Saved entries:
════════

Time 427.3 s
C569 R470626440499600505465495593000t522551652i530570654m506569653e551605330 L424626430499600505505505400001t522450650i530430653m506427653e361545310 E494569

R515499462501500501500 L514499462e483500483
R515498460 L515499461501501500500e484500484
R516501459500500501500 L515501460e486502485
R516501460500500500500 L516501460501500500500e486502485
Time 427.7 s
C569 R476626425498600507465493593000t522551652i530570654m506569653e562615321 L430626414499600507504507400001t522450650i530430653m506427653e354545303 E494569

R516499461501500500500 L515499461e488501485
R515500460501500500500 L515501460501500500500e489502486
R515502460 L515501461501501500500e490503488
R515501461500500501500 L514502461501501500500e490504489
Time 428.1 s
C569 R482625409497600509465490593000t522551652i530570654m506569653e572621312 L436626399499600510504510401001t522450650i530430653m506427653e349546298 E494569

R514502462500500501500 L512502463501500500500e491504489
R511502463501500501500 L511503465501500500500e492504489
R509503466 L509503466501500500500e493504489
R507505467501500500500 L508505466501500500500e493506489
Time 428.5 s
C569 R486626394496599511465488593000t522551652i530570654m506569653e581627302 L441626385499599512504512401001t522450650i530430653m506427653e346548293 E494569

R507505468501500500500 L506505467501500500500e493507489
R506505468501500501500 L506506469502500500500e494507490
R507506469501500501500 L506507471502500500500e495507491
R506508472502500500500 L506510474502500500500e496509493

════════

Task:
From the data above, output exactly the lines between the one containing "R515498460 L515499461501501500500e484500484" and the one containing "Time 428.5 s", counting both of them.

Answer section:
R515498460 L515499461501501500500e484500484
R516501459500500501500 L515501460e486502485
R516501460500500500500 L516501460501500500500e486502485
Time 427.7 s
C569 R476626425498600507465493593000t522551652i530570654m506569653e562615321 L430626414499600507504507400001t522450650i530430653m506427653e354545303 E494569

R516499461501500500500 L515499461e488501485
R515500460501500500500 L515501460501500500500e489502486
R515502460 L515501461501501500500e490503488
R515501461500500501500 L514502461501501500500e490504489
Time 428.1 s
C569 R482625409497600509465490593000t522551652i530570654m506569653e572621312 L436626399499600510504510401001t522450650i530430653m506427653e349546298 E494569

R514502462500500501500 L512502463501500500500e491504489
R511502463501500501500 L511503465501500500500e492504489
R509503466 L509503466501500500500e493504489
R507505467501500500500 L508505466501500500500e493506489
Time 428.5 s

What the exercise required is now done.